Hackers linked to China have targeted important infrastructural assets in the United States, including power and water utilities. According to a report in The Washington Post, these hackers are believed to be affiliated with China’s People’s Liberation Army (PLA) and have penetrated the computer systems of at least two dozen critical entities in the past year. These include a water utility in Hawaii, a West Coast port and pipeline, and the Texas power grid. The US government first discovered these intrusions in December. The latest information gives a more complete picture of a cyber campaign dubbed “Volt Typhoon” and the threat it poses.
The new report suggests the Chinese government has ambitions beyond merely conducting economic espionage or engaging in cyber-enabled theft. Instead, it appears that the country’s military is trying to pre-position itself to take advantage of America’s vulnerable infrastructure should a conflict break out with the US. This includes attempting to disrupt communication networks should a clash over Taiwan or other regional issues escalate.
According to the Post’s sources, these latest attacks are part of an ongoing campaign that started seven to 10 years ago. These Chinese efforts are a drastic change from the nation’s hacking activities that focused on political and economic espionage in the United States.
The Washington Post also cited a report from cybersecurity firm Recorded Future, which said that the Chinese hackers involved in the Volt Typhoon use standard devices such as internet routers to access targeted systems. This method of attack allows the cyber-soldiers to remain undetected after gaining access to victim machines by establishing covert proxy networks. The attackers also use low-bandwidth techniques to reduce operational costs by avoiding expensive data transfers.
Mandiant, a company that tracks cyberattacks, also observed this trend. The firm’s chief analyst, John Hultquist, said that the attackers prioritize stealth by limiting their time on each machine. This allows them to stay undetected while collecting data or stealing employee credentials. The attacks also target high-bandwidth equipment like internet routers, allowing attackers to access systems remotely via management interfaces on those devices.
A water utility in Hawaii was among the services targeted by the Chinese hackers.

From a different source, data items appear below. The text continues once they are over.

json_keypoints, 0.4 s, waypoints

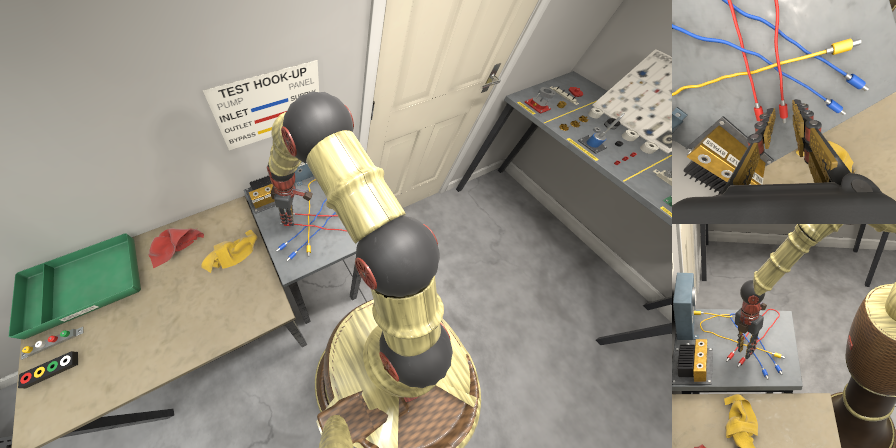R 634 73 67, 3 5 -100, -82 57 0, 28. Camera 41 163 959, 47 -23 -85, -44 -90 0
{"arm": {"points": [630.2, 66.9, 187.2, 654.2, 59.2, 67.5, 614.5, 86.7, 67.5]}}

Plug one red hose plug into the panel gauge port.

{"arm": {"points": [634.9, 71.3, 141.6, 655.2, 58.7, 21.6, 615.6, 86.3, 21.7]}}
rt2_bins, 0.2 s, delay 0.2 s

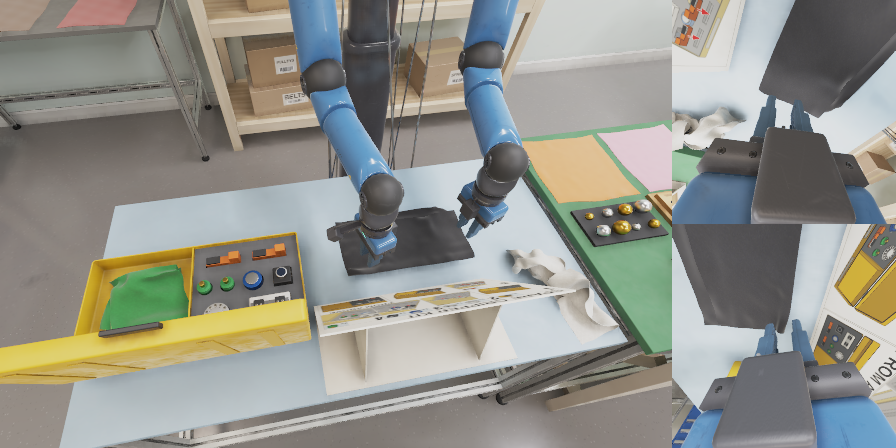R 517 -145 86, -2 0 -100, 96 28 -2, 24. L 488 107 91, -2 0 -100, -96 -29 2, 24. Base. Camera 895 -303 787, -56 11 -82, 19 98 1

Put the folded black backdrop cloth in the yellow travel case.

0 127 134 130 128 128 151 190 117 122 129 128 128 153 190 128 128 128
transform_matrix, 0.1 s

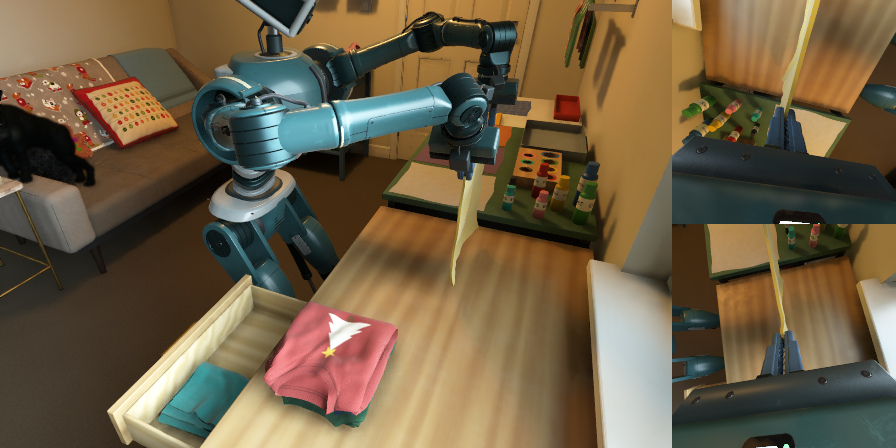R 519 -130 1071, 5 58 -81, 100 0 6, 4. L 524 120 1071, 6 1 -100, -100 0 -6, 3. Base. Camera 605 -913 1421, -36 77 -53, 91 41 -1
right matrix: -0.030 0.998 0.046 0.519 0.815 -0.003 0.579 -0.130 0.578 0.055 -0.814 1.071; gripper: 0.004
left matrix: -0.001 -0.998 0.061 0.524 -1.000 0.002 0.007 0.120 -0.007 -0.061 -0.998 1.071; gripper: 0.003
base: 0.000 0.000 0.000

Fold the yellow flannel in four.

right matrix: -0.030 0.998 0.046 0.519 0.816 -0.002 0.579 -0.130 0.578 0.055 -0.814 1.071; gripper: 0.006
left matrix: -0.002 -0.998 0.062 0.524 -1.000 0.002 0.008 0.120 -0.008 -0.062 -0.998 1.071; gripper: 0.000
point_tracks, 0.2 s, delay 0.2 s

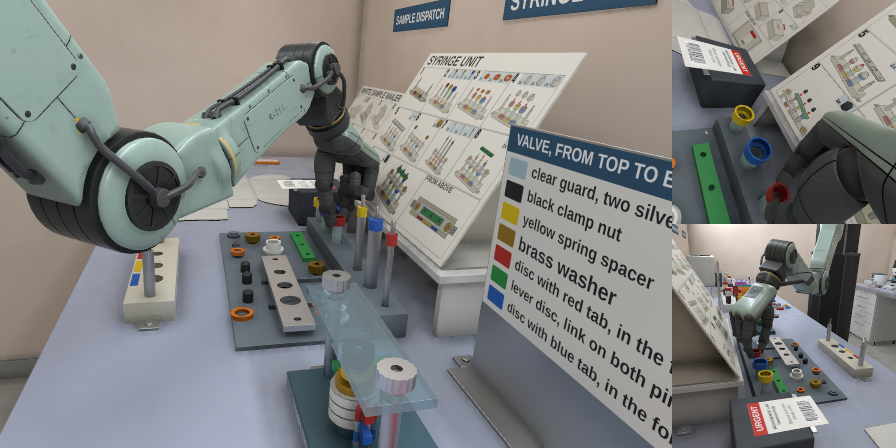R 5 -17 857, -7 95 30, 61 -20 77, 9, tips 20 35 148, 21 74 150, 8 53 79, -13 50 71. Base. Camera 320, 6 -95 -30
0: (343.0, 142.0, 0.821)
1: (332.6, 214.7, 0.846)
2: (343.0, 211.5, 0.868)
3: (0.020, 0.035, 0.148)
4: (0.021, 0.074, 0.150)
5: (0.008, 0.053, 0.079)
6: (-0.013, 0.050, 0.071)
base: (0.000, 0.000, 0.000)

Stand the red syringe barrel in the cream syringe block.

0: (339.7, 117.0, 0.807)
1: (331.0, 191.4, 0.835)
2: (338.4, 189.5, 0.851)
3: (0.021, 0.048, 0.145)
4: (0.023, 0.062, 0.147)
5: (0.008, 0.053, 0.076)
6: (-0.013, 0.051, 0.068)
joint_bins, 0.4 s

This is significant because Hawaii is the home base of the Pacific Fleet, a vital component of America’s ability to operate in Asia if needed. Officials quoted by the Post say the attack is meant to make it difficult for the US to send troops and supplies to the island in the event of a potential clash with China.
The Post’s report indicates that many attacked sites are controlled by private companies, making it harder to track the hackers’ movements. The attacks are reportedly being carried out by groups that may be affiliated with the Ministry of Public Security and other covert agencies.